The first thing to point out is that socialism does not mean Marx — least of all Karl — for he saw it simply as a transitional phase to communism. There are different variants and the word was used by French philosopher Henri de Saint-Simon in the 1800s who thought that revolutions in science and industrialization required the reconstruction of government and society — a kind of great reset.
The second is that accelerating chaos could take us closer to techno-feudalism than fascism. And if the would-be aristocracy reverts to a tribal form, one can foresee feudal elements. The recently-proclaimed King Charles personally launched the Great Reset in June 2020, and has cooperated with the World Economic Forum for decades. The actions taken by its Young Global Leaders in numerous countries are instigating what looks with every passing day like a calculated collapse of the Western economies.
These leaders answer to big money, some of it old, most of it invested through cross-holdings in the largest corporations, in which the interests of banking, pharma, weaponry and big tech are prominent.
Choose your -ism
In short, fascism employs elements of socialism, but National Socialism may not be fascism. In the original Italian it is not a mere combination of the state and corporations but corporativism, in the sense of the regulation, governance and social obligations of the medieval craft guilds.
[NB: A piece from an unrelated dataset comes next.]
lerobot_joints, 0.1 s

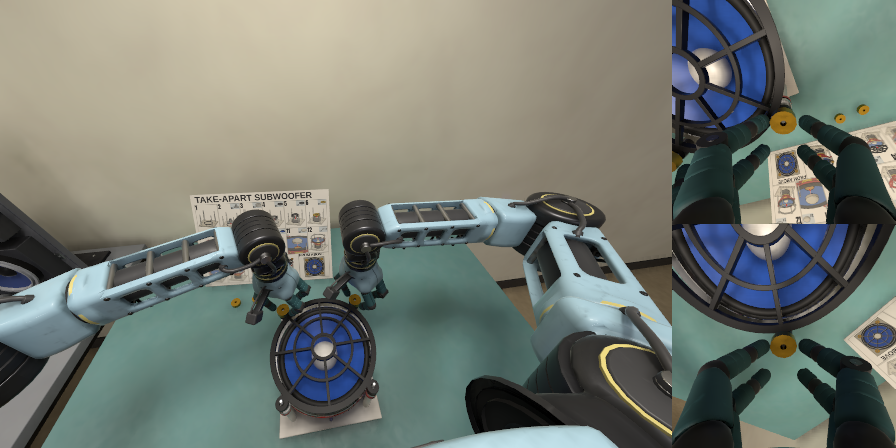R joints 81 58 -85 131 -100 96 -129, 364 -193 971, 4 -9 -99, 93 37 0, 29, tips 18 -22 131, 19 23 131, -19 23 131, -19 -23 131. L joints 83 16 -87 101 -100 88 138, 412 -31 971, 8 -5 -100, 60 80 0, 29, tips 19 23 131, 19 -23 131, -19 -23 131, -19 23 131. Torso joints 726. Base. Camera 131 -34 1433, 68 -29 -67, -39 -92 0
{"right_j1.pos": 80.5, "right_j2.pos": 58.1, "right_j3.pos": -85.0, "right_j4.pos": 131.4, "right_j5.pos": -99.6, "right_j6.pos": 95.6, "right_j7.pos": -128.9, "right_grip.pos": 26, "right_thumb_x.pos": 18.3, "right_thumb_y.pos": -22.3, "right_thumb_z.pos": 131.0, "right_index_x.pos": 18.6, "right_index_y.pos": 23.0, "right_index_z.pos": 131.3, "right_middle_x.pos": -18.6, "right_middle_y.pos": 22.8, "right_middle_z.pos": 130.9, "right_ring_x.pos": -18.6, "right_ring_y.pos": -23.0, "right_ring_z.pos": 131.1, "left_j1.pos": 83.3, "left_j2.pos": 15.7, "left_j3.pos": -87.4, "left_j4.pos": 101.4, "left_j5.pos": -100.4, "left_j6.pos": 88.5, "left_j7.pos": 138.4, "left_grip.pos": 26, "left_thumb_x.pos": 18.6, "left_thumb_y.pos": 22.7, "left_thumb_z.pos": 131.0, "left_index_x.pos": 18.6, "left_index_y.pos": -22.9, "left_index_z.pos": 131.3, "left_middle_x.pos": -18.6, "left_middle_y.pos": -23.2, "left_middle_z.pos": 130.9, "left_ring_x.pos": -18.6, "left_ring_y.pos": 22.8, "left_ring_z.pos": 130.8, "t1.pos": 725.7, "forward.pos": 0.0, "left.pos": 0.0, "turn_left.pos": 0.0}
The National Socialist German Workers Party, in its 25 Points of 1920, promoted partial collectivism aimed primarily at large industrial corporations, leading financial institutions and wealthy landowners.
The historian Michael Newton writes that after the NSDAP failed to win over socialists and communists in the late 1920s, they tried to broaden their appeal to the middle class by adopting elements of the Third Way of Mussolini’s fascists. President Franklin Delano Roosevelt’s National Recovery Administration and the New Deal of 1933 also copied the industrial measures of Mussolini’s fascism — but few would argue that made the USA fascist.
What Hitler’s state allowed was the survival of the middle class. Fascism combined partial socialism, heavy regulation of the “commanding heights” of the economy combined with widespread private ownership of small business – the Mittelstand remains the strength of Germany and Northern Italy today.
The Nazis introduced partial socialism since the lack of land and mineral resources meant they could not yet achieve autarky, or self-sufficiency. However, once that had been achieved through Lebensraum, and the capture of plentiful agriculture and oil, would full socialism have been the objective? We cannot be sure. Think of Lenin’s New Economic Policy of 1921 which temporarily allowed private business.
This looks like evidence that Hitler’s toleration of business was driven less by ideology and more by the need for support; he needed the middle class and could not afford to expropriate it.
Today it is precisely the middle class that is being suppressed. It is the explicit target of the WEF’s “you will own nothing and be happy.” The Covid lockdowns undermined small business, while the letting the big retailers stay open. Along with bailouts this represents a giant redistribution to the wealthy. Now fuel and food shortages. Next, monetary collapse. Only the toughest totalitarians attempted anything on this scale.
The intrusion on privacy, the track and trace, first introduced in the War on Terror, then the War on Covid, will eventually reveal its true target: you and me.
One begins to think this is less about -isms than class envy, a desire for repression: the analysis may be Marxist or fascist but the origin is more like feudal entitlement since it is rooted in occupancy — what space you occupy, what share of the air you breathe, whose land you roam. Political systems or niceties cannot account for these claws that scratch at feces, a contaminated swab that transmits the excrement of resentment that is as common among the owners as the dispossessed.
Study of the economy of the Third Reich is fairly recent, and many historians have a poor grasp of economics.